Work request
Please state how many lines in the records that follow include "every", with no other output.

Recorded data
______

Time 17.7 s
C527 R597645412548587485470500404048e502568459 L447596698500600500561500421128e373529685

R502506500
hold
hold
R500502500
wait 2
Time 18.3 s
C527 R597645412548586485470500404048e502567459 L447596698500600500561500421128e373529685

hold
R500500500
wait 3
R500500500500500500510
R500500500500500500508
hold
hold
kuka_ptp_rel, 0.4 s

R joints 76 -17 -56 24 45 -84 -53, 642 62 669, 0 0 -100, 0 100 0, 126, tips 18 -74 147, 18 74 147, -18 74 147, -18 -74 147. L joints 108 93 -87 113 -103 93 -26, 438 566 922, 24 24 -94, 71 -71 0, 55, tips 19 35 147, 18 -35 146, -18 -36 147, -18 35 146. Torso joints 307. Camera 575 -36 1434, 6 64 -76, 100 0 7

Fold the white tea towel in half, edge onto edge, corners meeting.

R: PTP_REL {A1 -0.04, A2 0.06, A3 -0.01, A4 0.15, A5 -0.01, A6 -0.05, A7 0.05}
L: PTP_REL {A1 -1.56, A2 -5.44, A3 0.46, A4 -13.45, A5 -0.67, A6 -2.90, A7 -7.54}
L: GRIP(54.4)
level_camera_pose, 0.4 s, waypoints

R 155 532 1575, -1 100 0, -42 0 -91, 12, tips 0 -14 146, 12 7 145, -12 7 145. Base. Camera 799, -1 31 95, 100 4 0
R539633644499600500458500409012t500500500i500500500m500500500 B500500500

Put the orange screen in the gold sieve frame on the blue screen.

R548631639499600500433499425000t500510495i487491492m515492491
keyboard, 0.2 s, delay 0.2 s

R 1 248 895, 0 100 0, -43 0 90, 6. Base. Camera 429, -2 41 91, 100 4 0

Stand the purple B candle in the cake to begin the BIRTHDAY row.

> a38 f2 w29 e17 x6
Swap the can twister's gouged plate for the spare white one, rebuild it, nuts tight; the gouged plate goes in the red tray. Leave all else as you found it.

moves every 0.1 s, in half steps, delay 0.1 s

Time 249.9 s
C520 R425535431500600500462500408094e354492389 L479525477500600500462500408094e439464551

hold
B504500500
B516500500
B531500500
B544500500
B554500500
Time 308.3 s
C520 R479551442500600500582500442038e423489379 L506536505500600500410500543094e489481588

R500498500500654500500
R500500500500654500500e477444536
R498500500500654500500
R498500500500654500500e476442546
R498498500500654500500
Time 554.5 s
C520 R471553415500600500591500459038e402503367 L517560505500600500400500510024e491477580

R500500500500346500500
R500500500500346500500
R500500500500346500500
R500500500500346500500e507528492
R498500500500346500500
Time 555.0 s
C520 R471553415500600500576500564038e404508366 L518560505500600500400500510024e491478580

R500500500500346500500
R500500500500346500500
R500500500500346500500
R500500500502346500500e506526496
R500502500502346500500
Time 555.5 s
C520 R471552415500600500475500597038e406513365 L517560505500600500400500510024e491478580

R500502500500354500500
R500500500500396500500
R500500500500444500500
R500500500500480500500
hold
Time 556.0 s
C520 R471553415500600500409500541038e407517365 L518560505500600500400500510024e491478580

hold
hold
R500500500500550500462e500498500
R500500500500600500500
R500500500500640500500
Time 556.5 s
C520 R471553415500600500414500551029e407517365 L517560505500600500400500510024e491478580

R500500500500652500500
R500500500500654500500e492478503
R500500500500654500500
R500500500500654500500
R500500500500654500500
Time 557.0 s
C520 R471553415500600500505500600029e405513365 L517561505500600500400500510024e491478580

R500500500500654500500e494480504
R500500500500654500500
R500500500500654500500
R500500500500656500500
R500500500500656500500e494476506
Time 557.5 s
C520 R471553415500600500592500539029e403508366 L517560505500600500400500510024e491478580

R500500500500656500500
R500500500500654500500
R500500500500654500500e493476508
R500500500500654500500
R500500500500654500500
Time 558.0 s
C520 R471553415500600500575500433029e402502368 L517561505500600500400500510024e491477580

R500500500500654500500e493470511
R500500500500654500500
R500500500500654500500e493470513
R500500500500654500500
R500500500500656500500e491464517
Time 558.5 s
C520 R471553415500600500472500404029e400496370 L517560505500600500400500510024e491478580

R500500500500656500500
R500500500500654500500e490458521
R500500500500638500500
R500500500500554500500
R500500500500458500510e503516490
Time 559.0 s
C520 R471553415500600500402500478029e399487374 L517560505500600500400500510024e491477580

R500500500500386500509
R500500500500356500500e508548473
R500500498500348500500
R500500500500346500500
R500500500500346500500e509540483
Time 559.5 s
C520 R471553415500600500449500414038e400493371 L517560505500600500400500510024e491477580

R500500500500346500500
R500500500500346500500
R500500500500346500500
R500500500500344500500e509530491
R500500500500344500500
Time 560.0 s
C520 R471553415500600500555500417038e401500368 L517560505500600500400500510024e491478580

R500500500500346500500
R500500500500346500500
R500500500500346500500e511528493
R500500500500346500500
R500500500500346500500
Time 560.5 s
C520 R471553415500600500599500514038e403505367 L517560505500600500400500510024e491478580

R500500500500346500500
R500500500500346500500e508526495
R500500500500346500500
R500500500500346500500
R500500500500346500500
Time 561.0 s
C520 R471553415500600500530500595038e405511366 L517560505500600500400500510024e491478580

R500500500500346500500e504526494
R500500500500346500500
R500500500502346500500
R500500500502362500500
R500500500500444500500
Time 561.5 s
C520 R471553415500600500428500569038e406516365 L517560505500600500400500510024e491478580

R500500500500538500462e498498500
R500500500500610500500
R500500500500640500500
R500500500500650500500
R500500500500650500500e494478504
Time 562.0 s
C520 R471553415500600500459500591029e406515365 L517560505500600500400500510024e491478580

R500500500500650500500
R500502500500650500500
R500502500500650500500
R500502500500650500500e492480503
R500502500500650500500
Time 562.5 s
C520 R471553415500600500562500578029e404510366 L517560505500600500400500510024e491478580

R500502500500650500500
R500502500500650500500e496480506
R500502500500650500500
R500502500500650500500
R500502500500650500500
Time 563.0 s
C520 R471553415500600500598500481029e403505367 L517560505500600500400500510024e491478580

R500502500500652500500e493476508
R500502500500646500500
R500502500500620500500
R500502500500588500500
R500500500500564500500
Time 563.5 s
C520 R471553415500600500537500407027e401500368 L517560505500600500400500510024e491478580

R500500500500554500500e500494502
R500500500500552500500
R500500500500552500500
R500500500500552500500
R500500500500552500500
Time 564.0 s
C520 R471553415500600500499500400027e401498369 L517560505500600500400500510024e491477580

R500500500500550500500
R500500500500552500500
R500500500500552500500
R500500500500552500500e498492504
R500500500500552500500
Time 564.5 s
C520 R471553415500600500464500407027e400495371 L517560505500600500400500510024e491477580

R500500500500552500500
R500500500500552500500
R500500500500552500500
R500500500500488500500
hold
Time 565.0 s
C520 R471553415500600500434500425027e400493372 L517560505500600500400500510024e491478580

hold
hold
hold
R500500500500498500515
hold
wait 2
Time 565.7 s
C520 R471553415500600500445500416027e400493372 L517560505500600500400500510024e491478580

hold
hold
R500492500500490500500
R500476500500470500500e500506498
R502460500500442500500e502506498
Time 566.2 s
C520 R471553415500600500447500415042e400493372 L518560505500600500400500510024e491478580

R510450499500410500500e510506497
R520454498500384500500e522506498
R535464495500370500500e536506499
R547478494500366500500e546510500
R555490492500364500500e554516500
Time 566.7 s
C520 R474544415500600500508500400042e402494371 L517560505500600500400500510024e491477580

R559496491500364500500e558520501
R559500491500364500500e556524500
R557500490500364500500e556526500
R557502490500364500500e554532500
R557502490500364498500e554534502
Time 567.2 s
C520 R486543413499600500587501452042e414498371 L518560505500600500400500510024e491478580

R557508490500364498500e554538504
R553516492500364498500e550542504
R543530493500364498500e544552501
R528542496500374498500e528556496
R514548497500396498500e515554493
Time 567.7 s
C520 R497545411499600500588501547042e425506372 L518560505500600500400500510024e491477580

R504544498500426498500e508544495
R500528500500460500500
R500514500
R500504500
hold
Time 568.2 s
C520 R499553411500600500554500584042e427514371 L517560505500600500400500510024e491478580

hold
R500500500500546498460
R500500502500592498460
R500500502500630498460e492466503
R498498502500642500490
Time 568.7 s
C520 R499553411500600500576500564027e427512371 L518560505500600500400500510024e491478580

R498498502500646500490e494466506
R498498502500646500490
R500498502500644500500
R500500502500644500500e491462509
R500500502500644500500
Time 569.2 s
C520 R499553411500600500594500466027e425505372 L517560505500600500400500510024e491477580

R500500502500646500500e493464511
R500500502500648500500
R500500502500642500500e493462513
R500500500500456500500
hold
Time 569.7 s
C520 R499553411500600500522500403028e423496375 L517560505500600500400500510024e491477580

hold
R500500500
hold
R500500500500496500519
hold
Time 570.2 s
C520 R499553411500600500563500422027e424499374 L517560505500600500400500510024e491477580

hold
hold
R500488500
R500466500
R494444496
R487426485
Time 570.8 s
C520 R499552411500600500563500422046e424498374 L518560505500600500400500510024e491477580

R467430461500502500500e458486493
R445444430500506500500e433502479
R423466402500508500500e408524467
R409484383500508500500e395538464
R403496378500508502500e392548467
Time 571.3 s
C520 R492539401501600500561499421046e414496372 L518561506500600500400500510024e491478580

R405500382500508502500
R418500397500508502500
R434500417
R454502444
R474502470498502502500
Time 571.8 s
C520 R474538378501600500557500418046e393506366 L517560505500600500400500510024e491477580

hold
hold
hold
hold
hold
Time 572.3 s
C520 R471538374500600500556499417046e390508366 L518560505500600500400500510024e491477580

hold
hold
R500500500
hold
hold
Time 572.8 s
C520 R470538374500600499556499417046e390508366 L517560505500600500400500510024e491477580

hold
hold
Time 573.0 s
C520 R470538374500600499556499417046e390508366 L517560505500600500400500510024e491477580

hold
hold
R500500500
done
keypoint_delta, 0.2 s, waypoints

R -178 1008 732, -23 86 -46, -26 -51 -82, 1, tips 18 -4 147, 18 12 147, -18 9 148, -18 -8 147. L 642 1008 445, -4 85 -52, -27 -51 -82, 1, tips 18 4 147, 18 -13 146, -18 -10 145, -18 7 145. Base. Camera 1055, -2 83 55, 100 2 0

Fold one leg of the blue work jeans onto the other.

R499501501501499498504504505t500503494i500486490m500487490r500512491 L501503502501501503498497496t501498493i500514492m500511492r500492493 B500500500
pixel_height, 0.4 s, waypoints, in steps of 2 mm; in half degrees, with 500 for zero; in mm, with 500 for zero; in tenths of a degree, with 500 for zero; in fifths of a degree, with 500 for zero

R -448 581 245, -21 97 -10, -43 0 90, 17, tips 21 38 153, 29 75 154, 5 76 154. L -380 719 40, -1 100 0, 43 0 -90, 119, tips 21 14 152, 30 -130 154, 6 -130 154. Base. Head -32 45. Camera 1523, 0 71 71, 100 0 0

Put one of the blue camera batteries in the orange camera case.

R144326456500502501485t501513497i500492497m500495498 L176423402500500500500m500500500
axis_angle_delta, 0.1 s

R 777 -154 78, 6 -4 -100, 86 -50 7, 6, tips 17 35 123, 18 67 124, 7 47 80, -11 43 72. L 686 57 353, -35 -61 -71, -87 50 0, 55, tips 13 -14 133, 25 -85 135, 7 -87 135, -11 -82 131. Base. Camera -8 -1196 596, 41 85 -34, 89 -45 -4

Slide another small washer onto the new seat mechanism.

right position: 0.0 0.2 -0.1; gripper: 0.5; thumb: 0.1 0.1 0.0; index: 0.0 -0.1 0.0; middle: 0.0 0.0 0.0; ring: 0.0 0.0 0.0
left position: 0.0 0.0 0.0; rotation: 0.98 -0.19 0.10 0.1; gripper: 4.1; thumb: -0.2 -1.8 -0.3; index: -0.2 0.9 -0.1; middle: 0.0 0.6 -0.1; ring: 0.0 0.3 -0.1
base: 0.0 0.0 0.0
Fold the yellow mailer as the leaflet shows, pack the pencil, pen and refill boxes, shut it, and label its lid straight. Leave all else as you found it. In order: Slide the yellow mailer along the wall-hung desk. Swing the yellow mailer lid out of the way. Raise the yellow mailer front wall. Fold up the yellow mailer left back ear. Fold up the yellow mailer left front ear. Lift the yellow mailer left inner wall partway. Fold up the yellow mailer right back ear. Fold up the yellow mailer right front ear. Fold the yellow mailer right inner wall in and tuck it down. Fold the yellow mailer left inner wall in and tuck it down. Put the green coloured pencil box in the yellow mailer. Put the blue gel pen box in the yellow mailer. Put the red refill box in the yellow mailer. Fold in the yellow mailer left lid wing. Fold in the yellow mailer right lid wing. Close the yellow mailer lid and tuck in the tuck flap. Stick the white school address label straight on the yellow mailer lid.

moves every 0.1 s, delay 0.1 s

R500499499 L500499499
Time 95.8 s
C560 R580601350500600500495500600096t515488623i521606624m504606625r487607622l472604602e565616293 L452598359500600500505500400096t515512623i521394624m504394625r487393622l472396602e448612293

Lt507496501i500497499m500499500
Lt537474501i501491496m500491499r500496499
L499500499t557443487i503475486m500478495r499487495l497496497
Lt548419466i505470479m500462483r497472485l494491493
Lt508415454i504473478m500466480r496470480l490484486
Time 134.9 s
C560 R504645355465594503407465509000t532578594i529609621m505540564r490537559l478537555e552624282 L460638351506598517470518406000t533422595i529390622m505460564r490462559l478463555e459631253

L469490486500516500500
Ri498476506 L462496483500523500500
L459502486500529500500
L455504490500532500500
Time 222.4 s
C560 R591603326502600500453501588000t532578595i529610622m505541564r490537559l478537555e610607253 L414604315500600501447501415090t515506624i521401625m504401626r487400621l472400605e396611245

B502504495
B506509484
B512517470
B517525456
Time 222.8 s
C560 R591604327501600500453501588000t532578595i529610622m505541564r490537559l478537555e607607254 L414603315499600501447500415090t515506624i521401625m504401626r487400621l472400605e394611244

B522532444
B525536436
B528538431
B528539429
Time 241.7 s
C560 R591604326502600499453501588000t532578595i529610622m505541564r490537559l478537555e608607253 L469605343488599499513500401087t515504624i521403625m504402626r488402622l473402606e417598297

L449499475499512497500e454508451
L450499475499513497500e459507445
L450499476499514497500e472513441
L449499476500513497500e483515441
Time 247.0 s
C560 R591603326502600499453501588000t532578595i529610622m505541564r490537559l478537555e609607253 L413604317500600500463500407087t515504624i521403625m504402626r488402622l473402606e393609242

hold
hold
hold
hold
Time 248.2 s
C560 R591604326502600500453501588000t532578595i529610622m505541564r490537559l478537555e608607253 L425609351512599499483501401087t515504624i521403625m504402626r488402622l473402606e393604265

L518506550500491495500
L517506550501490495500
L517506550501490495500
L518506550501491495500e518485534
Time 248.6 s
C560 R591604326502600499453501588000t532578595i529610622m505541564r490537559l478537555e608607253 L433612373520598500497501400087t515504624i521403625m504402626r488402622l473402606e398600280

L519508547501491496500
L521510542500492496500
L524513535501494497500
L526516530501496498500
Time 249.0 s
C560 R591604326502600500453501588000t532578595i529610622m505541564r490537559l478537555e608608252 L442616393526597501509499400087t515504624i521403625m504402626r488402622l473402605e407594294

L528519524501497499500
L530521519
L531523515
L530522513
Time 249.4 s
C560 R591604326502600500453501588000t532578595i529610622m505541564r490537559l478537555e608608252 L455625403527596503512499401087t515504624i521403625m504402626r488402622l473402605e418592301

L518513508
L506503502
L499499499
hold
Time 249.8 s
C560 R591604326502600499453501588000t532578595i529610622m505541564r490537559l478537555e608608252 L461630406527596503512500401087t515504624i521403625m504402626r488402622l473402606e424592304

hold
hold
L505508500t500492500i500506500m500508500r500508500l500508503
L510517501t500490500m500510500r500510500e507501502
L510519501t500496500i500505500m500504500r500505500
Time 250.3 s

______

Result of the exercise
2